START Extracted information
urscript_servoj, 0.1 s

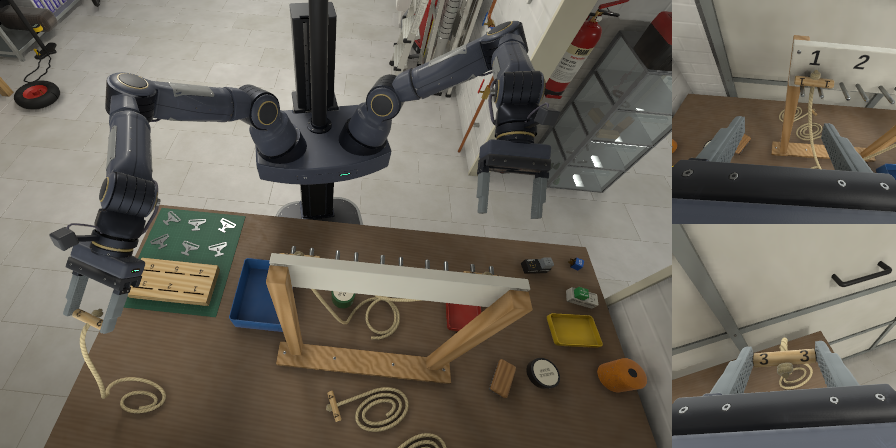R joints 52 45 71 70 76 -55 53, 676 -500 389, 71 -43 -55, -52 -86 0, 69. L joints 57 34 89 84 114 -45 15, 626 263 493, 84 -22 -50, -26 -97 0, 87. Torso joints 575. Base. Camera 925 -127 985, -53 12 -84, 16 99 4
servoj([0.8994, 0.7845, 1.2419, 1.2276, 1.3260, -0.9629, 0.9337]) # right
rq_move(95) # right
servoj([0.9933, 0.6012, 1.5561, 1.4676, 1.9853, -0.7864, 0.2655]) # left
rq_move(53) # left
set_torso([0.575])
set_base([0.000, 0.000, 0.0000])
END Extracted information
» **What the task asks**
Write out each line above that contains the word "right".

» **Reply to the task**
servoj([0.8994, 0.7845, 1.2419, 1.2276, 1.3260, -0.9629, 0.9337]) # right
rq_move(95) # right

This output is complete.